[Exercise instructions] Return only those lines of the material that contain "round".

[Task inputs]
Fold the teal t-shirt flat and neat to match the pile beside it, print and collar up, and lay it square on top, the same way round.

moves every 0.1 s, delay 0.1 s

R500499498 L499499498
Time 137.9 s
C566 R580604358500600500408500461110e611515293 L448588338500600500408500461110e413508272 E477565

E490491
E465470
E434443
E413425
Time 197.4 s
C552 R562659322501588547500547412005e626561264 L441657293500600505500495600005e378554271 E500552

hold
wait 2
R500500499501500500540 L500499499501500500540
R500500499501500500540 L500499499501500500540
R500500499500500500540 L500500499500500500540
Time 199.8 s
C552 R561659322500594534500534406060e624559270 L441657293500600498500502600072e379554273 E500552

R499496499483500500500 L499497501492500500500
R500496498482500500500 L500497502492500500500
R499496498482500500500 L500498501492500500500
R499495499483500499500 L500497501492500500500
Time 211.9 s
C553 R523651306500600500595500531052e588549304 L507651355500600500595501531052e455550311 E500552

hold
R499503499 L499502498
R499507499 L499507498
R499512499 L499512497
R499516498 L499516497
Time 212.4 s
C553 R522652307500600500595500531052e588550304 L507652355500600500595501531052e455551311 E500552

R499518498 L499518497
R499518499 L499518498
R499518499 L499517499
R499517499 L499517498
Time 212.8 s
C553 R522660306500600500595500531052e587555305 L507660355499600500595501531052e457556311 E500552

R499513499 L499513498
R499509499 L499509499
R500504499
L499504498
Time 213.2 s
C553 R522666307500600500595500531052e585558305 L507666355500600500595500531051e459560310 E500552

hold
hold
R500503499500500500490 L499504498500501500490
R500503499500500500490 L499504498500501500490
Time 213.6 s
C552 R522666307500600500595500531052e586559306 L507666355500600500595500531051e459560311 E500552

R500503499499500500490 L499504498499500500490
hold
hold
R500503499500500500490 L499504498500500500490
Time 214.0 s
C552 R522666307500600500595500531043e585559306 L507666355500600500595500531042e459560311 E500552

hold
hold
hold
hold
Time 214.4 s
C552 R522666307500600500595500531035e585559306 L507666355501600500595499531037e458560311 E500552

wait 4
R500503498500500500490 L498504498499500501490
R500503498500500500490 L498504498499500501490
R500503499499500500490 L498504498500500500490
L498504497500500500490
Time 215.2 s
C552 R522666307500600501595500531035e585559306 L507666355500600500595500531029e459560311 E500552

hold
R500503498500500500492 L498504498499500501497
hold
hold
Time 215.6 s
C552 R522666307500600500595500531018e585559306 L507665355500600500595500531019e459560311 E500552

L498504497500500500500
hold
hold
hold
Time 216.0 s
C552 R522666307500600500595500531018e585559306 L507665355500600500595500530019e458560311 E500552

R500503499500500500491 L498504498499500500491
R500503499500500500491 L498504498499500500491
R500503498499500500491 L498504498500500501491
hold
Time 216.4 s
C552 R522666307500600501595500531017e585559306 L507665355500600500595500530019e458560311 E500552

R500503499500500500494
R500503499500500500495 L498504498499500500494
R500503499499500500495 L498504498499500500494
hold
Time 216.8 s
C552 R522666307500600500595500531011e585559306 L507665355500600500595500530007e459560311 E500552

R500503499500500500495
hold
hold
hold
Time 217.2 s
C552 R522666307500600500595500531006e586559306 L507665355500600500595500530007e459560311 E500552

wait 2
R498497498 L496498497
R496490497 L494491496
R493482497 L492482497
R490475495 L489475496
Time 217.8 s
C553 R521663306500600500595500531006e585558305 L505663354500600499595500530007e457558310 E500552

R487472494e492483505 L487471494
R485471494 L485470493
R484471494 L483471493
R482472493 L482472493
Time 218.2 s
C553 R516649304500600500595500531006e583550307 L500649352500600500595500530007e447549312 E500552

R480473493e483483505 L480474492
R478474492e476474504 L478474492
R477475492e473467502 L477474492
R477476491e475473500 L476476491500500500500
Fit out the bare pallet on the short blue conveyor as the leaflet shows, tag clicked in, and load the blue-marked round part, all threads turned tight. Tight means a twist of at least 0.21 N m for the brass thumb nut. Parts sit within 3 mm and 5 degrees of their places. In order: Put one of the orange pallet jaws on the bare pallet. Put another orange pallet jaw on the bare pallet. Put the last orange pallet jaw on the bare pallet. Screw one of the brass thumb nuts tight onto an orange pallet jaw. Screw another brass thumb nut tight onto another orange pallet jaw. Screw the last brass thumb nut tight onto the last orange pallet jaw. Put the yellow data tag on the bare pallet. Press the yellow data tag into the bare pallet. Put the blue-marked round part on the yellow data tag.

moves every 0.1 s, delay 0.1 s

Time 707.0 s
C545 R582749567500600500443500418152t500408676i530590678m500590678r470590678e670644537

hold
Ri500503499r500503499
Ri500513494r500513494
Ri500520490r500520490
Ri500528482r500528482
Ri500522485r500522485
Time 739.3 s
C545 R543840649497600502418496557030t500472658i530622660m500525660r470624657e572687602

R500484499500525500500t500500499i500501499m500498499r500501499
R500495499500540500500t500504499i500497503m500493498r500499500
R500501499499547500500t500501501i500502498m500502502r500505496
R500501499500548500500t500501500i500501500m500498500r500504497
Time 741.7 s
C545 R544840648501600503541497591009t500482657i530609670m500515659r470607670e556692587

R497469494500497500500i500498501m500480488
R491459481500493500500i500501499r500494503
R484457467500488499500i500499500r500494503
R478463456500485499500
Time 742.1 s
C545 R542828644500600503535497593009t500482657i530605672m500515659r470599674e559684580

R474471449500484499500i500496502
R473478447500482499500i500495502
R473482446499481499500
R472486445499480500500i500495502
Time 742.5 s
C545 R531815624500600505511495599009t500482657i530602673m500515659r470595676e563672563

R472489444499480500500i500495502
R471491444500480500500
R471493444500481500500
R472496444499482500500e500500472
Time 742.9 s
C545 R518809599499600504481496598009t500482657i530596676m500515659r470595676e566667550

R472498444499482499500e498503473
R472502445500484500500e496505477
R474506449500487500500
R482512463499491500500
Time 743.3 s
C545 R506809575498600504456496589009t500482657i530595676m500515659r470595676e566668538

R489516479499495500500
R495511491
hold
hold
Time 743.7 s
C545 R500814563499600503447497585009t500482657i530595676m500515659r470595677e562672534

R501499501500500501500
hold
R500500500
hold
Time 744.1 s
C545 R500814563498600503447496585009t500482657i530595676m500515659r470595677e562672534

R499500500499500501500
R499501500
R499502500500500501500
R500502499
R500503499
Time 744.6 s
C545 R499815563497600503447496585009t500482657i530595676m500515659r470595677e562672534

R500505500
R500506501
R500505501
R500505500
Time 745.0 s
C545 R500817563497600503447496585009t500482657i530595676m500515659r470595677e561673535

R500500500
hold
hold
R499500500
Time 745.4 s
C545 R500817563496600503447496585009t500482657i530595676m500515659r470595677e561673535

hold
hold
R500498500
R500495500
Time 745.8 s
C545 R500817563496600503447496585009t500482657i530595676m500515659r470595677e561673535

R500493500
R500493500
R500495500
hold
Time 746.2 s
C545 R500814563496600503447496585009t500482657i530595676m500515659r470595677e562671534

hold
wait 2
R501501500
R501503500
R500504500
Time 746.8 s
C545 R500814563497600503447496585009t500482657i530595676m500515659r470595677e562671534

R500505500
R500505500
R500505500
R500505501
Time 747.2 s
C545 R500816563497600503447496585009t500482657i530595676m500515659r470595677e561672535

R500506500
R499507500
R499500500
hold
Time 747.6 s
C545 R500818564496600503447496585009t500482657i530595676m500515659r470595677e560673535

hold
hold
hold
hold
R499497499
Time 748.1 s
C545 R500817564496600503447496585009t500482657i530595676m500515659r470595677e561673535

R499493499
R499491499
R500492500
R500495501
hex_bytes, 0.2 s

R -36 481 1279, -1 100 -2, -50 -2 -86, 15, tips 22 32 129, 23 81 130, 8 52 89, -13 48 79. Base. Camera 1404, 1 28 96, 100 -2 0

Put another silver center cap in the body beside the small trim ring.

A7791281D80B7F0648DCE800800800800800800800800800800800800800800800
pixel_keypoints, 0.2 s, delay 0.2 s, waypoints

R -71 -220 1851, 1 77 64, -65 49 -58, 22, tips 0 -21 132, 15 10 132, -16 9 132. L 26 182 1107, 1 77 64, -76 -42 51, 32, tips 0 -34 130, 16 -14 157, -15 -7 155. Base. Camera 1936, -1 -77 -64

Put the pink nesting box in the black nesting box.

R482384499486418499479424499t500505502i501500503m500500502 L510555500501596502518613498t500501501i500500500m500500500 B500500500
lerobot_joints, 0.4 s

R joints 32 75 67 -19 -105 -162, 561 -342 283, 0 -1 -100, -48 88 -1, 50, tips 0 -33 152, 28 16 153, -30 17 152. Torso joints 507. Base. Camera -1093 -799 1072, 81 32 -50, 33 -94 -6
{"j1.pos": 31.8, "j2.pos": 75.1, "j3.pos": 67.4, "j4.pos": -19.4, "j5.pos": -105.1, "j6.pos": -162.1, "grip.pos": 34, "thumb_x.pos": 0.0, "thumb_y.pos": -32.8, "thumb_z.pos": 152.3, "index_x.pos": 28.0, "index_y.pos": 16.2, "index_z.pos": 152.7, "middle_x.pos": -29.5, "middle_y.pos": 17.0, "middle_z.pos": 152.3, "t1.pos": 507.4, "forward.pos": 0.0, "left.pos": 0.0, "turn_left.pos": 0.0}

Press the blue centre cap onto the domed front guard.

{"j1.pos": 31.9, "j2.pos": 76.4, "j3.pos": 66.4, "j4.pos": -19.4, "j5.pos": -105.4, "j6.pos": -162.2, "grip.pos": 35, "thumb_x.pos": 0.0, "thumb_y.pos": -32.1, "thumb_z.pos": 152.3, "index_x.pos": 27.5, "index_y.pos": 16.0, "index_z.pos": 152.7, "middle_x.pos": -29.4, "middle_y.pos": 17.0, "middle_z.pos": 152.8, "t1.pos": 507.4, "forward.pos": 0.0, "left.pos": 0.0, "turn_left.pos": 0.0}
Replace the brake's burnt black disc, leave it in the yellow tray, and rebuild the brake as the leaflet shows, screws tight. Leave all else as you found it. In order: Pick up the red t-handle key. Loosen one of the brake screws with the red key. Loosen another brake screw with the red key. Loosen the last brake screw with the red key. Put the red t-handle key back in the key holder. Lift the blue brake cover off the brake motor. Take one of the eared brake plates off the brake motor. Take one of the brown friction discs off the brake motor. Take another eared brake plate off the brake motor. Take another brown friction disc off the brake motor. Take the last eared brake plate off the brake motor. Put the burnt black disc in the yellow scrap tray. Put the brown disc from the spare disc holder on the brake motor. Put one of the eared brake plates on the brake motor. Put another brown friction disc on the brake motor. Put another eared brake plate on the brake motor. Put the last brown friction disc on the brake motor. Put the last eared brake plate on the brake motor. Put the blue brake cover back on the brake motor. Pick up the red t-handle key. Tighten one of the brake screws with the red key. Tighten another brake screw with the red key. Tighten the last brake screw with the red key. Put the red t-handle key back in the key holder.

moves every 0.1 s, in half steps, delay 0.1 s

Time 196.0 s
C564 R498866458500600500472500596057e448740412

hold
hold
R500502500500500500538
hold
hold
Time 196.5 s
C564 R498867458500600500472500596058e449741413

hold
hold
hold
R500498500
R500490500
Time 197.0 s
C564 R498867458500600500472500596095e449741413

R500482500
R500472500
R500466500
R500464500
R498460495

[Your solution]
Fold the teal t-shirt flat and neat to match the pile beside it, print and collar up, and lay it square on top, the same way round.
Fit out the bare pallet on the short blue conveyor as the leaflet shows, tag clicked in, and load the blue-marked round part, all threads turned tight. Tight means a twist of at least 0.21 N m for the brass thumb nut. Parts sit within 3 mm and 5 degrees of their places. In order: Put one of the orange pallet jaws on the bare pallet. Put another orange pallet jaw on the bare pallet. Put the last orange pallet jaw on the bare pallet. Screw one of the brass thumb nuts tight onto an orange pallet jaw. Screw another brass thumb nut tight onto another orange pallet jaw. Screw the last brass thumb nut tight onto the last orange pallet jaw. Put the yellow data tag on the bare pallet. Press the yellow data tag into the bare pallet. Put the blue-marked round part on the yellow data tag.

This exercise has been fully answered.